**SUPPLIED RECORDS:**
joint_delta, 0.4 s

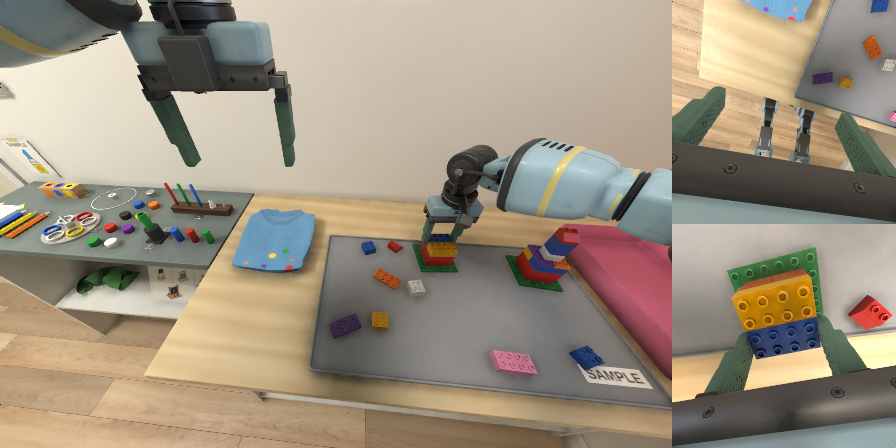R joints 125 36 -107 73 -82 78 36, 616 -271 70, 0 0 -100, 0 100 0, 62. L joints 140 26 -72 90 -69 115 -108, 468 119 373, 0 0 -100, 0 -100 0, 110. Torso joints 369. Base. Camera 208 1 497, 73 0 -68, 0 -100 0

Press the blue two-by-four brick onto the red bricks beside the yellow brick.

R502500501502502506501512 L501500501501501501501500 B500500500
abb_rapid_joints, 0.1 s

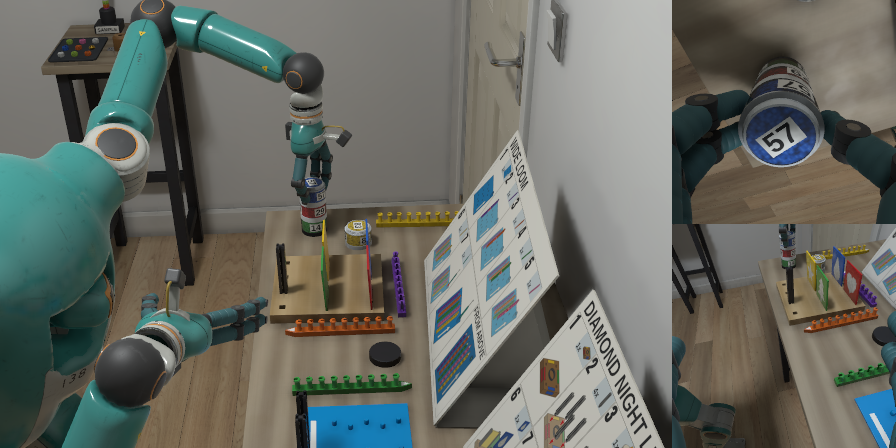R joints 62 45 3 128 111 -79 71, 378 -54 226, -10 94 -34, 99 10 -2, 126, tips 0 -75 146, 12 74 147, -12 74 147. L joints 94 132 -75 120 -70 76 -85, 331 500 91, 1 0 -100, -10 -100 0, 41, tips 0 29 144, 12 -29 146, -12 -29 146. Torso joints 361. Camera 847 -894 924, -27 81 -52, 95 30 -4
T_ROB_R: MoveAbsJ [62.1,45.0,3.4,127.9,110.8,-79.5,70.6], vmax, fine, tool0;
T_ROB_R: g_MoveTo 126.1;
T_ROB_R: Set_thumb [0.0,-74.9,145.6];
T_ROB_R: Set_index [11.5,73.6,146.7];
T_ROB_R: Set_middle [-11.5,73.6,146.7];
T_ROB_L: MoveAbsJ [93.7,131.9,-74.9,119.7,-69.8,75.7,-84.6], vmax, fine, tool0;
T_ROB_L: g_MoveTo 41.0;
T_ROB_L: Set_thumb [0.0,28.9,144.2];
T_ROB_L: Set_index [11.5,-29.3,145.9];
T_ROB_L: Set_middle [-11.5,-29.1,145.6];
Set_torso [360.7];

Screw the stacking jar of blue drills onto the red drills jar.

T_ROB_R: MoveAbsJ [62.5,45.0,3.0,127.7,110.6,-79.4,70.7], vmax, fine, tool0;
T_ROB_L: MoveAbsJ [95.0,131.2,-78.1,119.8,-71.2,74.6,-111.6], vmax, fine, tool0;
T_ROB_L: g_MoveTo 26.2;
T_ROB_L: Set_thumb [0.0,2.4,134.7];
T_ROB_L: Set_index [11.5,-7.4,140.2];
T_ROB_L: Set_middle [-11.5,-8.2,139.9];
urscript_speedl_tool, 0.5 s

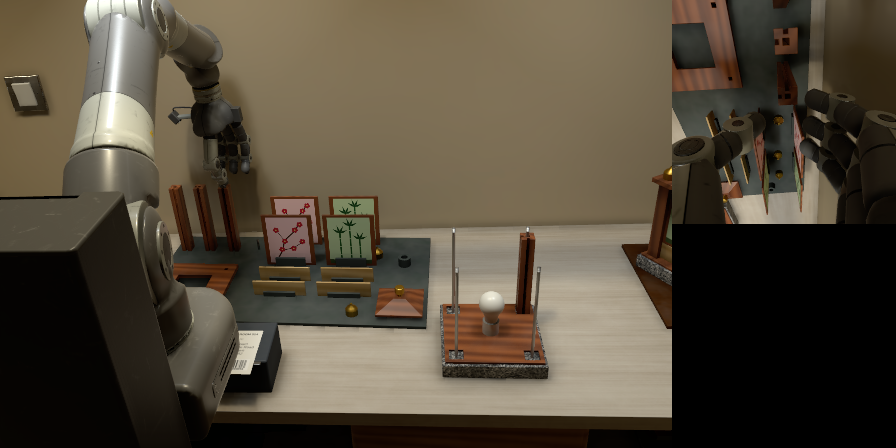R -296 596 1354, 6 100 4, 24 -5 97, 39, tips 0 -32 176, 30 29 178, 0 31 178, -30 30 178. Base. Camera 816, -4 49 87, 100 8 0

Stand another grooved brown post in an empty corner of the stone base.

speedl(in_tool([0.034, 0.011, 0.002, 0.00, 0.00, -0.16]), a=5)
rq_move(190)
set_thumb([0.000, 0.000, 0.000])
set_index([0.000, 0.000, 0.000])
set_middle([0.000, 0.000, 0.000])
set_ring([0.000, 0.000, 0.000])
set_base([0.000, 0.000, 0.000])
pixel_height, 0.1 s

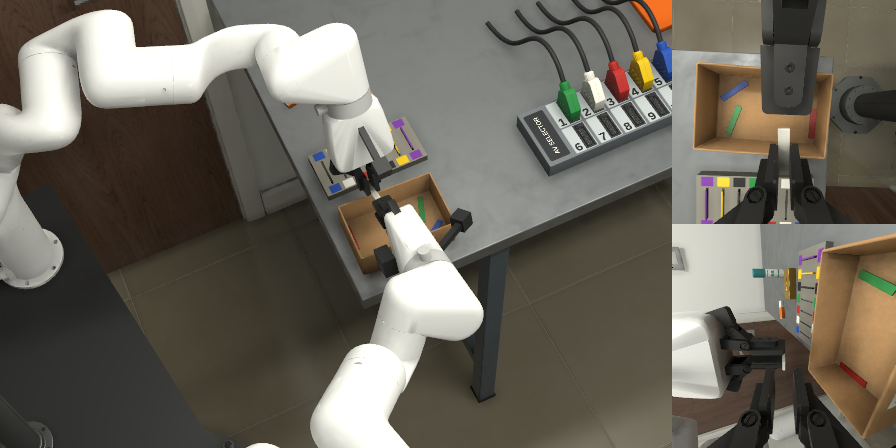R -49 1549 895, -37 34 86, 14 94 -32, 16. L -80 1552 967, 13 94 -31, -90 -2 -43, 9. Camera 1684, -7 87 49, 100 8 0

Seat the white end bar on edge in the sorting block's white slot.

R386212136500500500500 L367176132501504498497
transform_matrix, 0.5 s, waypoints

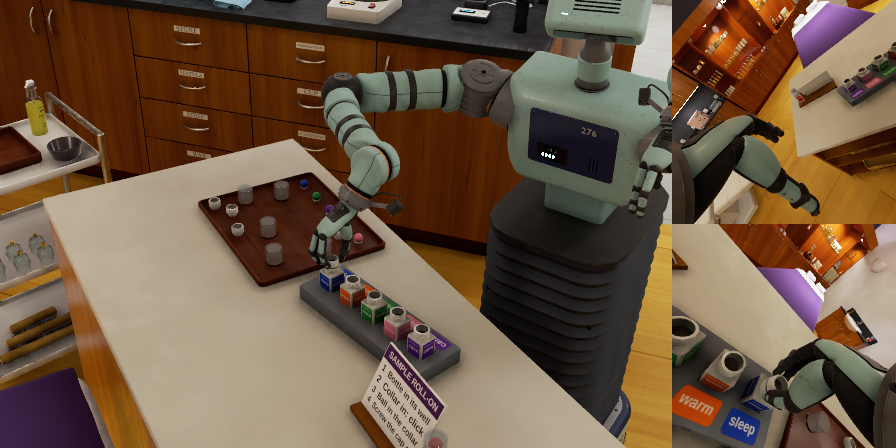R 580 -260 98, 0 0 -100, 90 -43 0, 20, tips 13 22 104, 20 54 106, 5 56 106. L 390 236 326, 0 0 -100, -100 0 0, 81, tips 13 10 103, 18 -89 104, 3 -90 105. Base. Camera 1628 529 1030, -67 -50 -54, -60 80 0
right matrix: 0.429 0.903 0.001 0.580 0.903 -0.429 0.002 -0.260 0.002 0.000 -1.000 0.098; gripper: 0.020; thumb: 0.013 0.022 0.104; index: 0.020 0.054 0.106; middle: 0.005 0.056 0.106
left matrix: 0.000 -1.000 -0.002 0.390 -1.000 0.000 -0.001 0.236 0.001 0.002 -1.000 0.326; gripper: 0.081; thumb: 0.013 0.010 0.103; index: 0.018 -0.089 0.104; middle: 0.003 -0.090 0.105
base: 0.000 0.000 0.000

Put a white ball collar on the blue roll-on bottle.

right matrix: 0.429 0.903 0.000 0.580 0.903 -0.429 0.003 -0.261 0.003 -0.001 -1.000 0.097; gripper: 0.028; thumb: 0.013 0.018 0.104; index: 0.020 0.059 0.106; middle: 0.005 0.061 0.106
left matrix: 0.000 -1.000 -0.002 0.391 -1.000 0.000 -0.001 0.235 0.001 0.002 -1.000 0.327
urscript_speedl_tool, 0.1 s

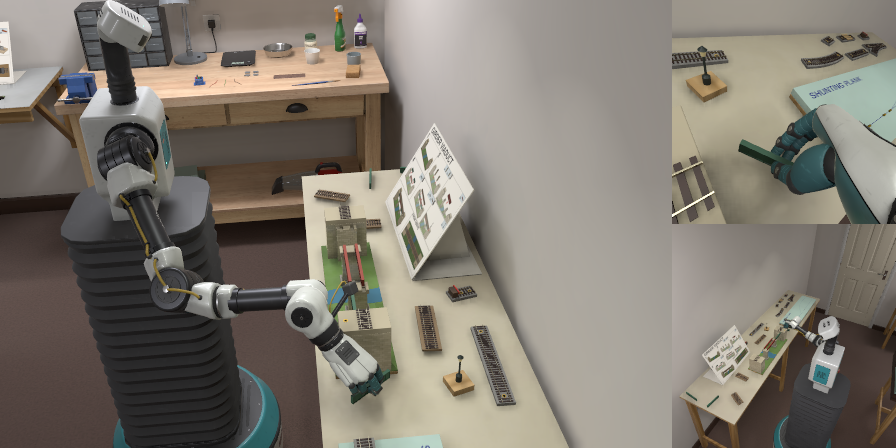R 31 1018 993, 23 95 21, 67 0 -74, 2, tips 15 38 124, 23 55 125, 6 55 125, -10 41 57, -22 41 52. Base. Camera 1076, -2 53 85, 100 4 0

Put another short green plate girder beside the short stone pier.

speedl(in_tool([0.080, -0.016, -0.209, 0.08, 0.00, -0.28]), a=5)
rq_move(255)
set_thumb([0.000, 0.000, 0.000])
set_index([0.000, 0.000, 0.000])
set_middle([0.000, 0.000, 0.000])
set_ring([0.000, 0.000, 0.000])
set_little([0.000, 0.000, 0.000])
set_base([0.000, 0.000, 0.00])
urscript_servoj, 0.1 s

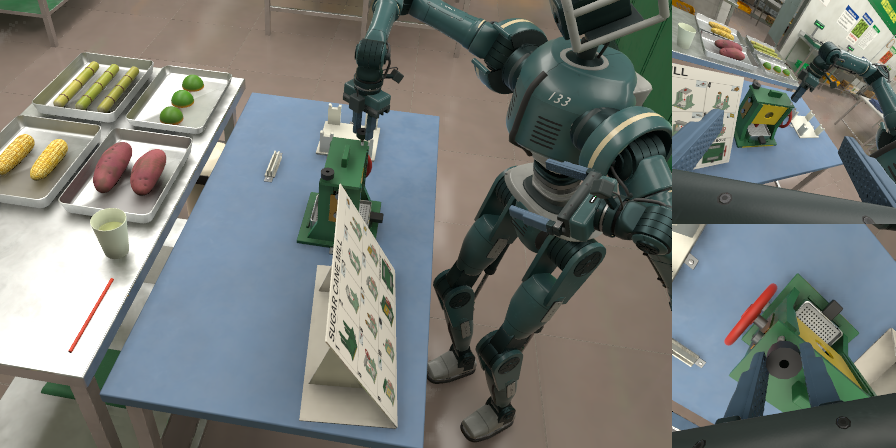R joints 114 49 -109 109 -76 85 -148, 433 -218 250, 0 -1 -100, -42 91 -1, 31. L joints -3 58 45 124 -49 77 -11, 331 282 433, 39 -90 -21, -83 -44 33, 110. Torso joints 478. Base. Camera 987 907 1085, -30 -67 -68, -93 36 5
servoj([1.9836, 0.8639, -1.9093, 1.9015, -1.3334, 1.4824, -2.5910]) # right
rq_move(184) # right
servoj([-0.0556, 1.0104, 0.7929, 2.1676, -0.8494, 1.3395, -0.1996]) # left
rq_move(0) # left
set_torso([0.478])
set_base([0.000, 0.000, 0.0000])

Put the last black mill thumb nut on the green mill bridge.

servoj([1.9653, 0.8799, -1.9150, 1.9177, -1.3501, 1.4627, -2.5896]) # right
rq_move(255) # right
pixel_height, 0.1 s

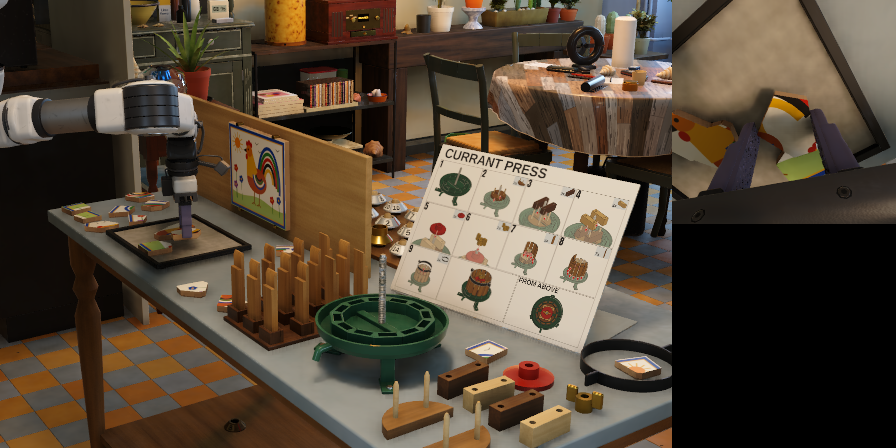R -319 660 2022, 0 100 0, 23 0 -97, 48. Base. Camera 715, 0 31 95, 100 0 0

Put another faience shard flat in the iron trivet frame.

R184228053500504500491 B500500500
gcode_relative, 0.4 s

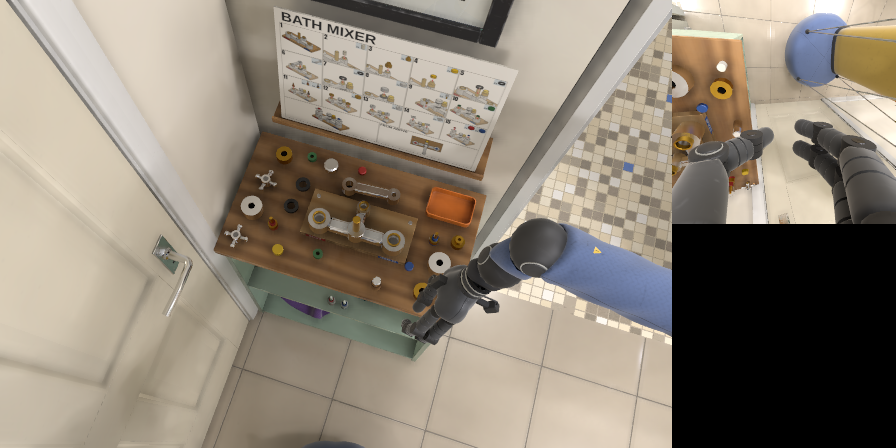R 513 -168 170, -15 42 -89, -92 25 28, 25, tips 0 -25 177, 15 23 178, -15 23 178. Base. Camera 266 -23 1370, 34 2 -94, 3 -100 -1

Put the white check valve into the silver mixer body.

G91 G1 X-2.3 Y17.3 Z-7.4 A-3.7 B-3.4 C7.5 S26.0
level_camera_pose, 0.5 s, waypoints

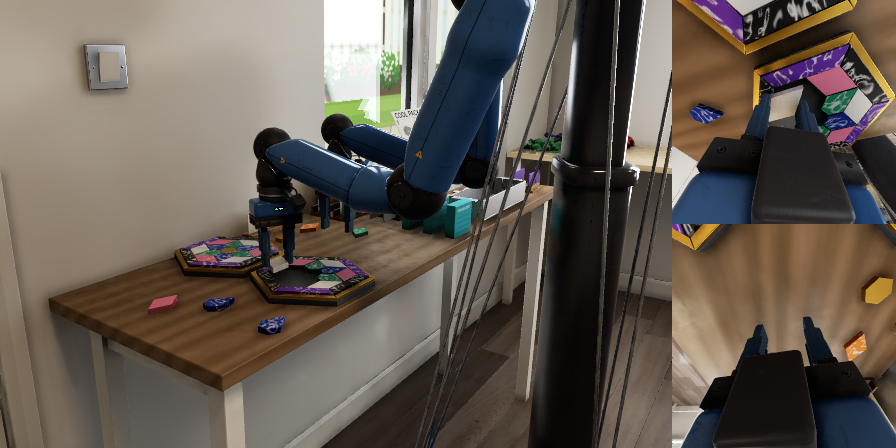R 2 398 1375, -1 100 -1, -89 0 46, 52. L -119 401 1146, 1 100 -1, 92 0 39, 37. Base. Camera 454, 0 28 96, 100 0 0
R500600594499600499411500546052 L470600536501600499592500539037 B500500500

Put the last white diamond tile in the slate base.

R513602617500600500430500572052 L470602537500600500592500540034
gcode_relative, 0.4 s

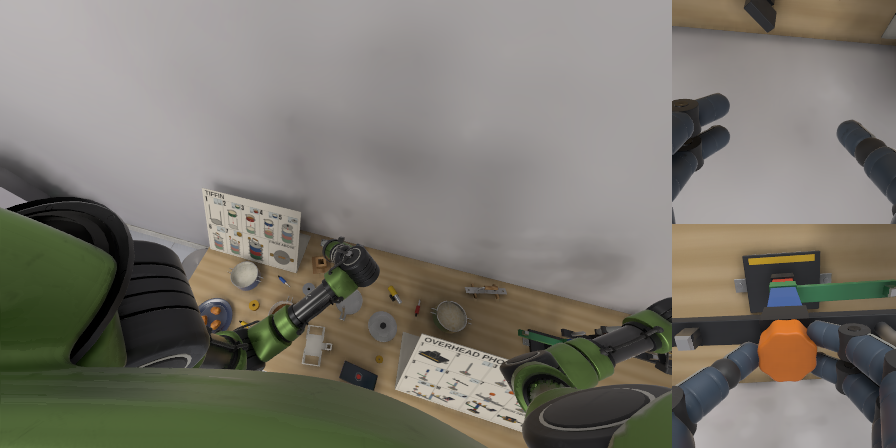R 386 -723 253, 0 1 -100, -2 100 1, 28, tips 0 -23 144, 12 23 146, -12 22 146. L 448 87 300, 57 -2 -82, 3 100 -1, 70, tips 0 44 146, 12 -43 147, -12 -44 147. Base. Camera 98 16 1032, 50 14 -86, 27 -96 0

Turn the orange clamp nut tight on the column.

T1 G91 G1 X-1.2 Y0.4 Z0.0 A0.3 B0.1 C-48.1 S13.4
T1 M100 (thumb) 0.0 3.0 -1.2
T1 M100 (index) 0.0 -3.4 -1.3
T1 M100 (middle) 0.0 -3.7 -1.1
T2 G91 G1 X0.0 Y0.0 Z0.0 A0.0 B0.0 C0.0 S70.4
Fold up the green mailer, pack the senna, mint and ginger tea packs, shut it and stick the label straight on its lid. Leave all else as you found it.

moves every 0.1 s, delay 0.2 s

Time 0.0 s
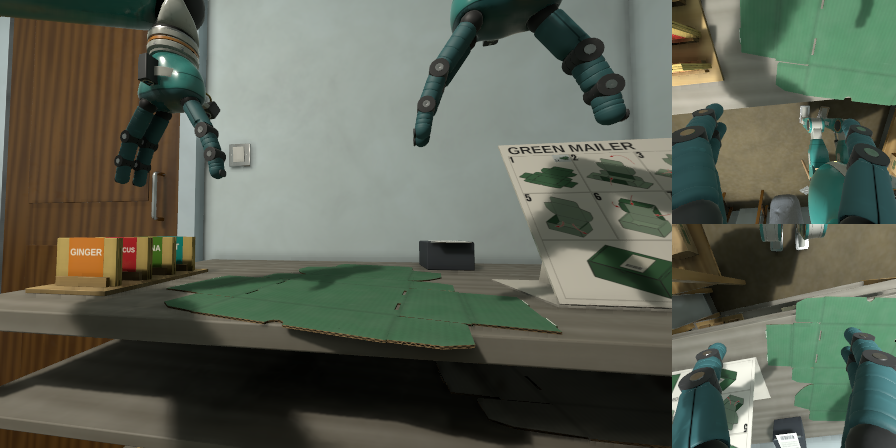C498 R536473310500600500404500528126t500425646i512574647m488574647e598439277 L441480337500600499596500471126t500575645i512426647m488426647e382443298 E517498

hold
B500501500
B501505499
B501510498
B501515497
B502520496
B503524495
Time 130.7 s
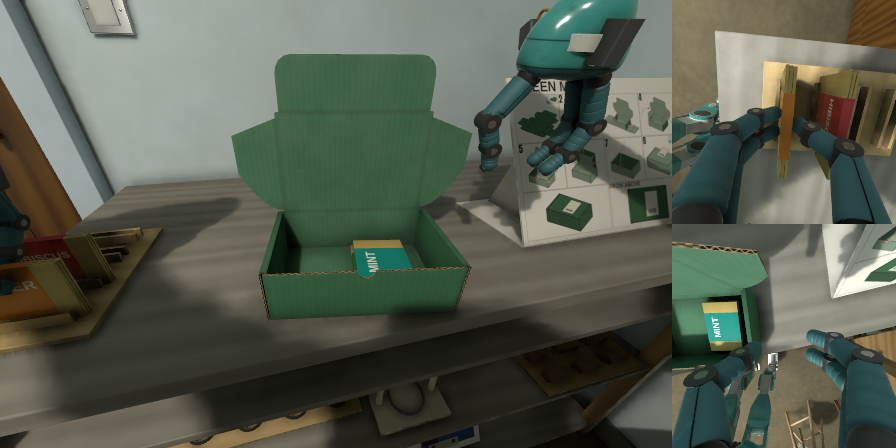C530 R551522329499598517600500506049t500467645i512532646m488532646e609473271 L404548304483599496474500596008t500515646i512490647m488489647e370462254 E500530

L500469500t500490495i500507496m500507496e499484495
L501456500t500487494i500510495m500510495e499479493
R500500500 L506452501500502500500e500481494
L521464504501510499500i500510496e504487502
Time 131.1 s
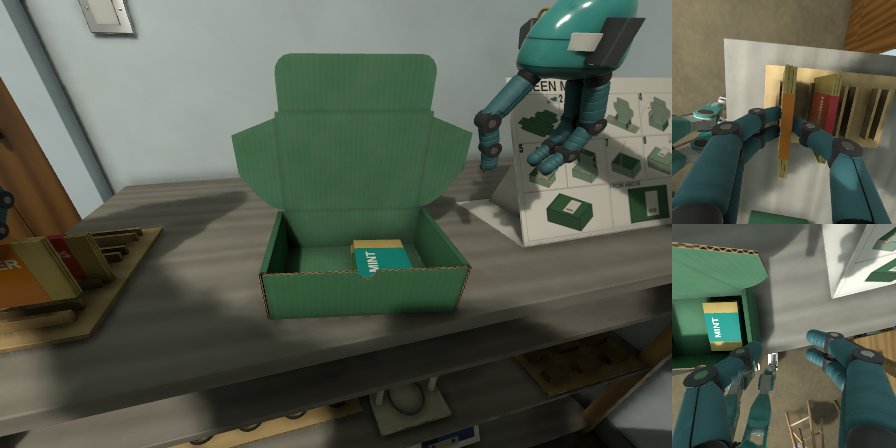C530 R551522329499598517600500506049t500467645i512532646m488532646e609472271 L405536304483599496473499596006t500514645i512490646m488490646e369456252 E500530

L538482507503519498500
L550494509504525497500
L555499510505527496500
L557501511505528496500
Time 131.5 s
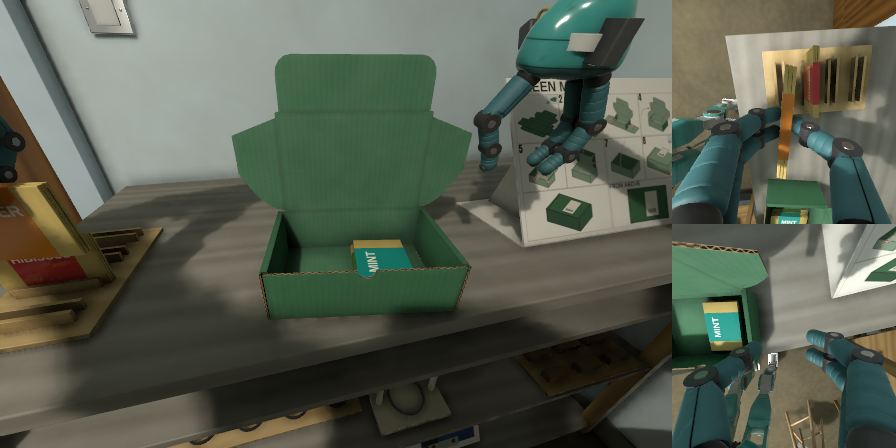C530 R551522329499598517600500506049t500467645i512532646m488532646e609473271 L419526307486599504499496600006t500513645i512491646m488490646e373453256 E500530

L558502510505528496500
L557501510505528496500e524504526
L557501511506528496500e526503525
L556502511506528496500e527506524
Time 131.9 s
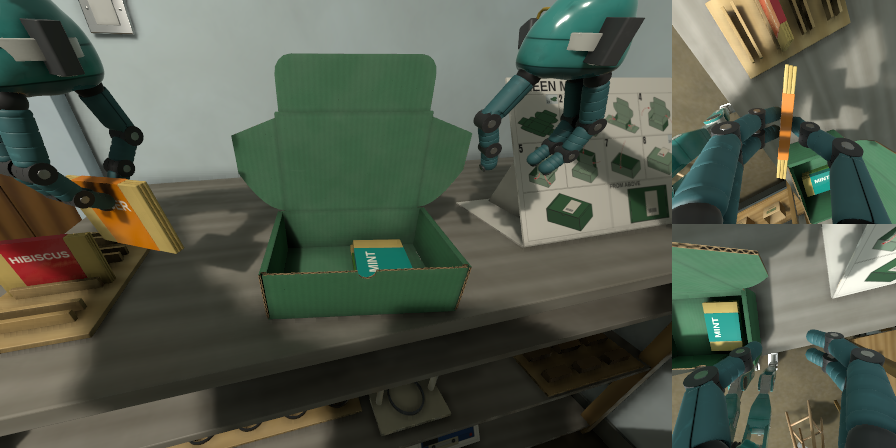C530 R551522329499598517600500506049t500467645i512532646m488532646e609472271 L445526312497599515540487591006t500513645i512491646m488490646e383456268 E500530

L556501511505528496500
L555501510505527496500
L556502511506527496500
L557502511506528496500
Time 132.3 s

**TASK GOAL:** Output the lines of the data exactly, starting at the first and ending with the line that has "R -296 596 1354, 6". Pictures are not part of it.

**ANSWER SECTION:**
joint_delta, 0.4 s

R joints 125 36 -107 73 -82 78 36, 616 -271 70, 0 0 -100, 0 100 0, 62. L joints 140 26 -72 90 -69 115 -108, 468 119 373, 0 0 -100, 0 -100 0, 110. Torso joints 369. Base. Camera 208 1 497, 73 0 -68, 0 -100 0

Press the blue two-by-four brick onto the red bricks beside the yellow brick.

R502500501502502506501512 L501500501501501501501500 B500500500
abb_rapid_joints, 0.1 s

R joints 62 45 3 128 111 -79 71, 378 -54 226, -10 94 -34, 99 10 -2, 126, tips 0 -75 146, 12 74 147, -12 74 147. L joints 94 132 -75 120 -70 76 -85, 331 500 91, 1 0 -100, -10 -100 0, 41, tips 0 29 144, 12 -29 146, -12 -29 146. Torso joints 361. Camera 847 -894 924, -27 81 -52, 95 30 -4
T_ROB_R: MoveAbsJ [62.1,45.0,3.4,127.9,110.8,-79.5,70.6], vmax, fine, tool0;
T_ROB_R: g_MoveTo 126.1;
T_ROB_R: Set_thumb [0.0,-74.9,145.6];
T_ROB_R: Set_index [11.5,73.6,146.7];
T_ROB_R: Set_middle [-11.5,73.6,146.7];
T_ROB_L: MoveAbsJ [93.7,131.9,-74.9,119.7,-69.8,75.7,-84.6], vmax, fine, tool0;
T_ROB_L: g_MoveTo 41.0;
T_ROB_L: Set_thumb [0.0,28.9,144.2];
T_ROB_L: Set_index [11.5,-29.3,145.9];
T_ROB_L: Set_middle [-11.5,-29.1,145.6];
Set_torso [360.7];

Screw the stacking jar of blue drills onto the red drills jar.

T_ROB_R: MoveAbsJ [62.5,45.0,3.0,127.7,110.6,-79.4,70.7], vmax, fine, tool0;
T_ROB_L: MoveAbsJ [95.0,131.2,-78.1,119.8,-71.2,74.6,-111.6], vmax, fine, tool0;
T_ROB_L: g_MoveTo 26.2;
T_ROB_L: Set_thumb [0.0,2.4,134.7];
T_ROB_L: Set_index [11.5,-7.4,140.2];
T_ROB_L: Set_middle [-11.5,-8.2,139.9];
urscript_speedl_tool, 0.5 s

R -296 596 1354, 6 100 4, 24 -5 97, 39, tips 0 -32 176, 30 29 178, 0 31 178, -30 30 178. Base. Camera 816, -4 49 87, 100 8 0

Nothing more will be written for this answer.